This is so true. Couldn’t have said it better myself. I’ve been up and down and through the ringer, if it wasn’t for God pushing me….speaking poetry, helping me through these painful times I don’t know where I’d be….maybe a babbling maniac….lol I CAN’T AND I WONT’ GIVE UP OR GIVE IN TO THIS NEW PAIN MONSTER….
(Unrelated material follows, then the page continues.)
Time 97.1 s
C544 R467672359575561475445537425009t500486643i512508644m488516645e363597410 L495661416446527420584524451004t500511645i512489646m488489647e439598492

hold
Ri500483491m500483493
Writing is the only thread that I’m hanging onto right now…..I WILL WIN!!!!
HANGING ON TO HOPE
Dear Lord, I feel so lost today
Dealing with this broken vertebra
I’ve spent thirty-five years trying to control my pain
Now this broken bone is driving me insane
I’m usually stronger, but I’m losing my spirit
I can barely move any more and medications won’t clear it
I try everyday, to keep going on
But this broken vertebra wont’ heal and it’s taking so long
I’m back in a world of pain, silence and isolation
Each day I would wake up with gratitude and anticipation
I help so many others get out when they’re stuck
But, this broken bone is leaving me in such a rut
Dear Lord, help me heal, help me hold on to my faith
I fear I’ll return to the previous world that I hate
Where I’ll become an experimental pawn in medical madness
Having this fear, is causing me so much sadness
It’s seems the noose on my neck gets tighter each day
And I feel my motivation, my spirit and my dreams slip away
A prison of pain is all that I’ve known
But I freed myself out before, as I’ve learned and I’ve grown
Dear Lord, I need you now to speak louder and clear
Help me regain my momentum, my excitement, my flair
All the tools and techniques are not making a dent in this pain
And Lord, I fear that this new pain will drive me insane…..
(c) Giggles the Poet
August 17, 2018
I usually don’t talk about my serious problems, but I can’t deny this any more, or pretend that I’m not frightened by what’s been happening in my body since this vertebra broke over six months ago. I keep trying to push past the pain daily, but it comes back like a monster that won’t leave me in peace.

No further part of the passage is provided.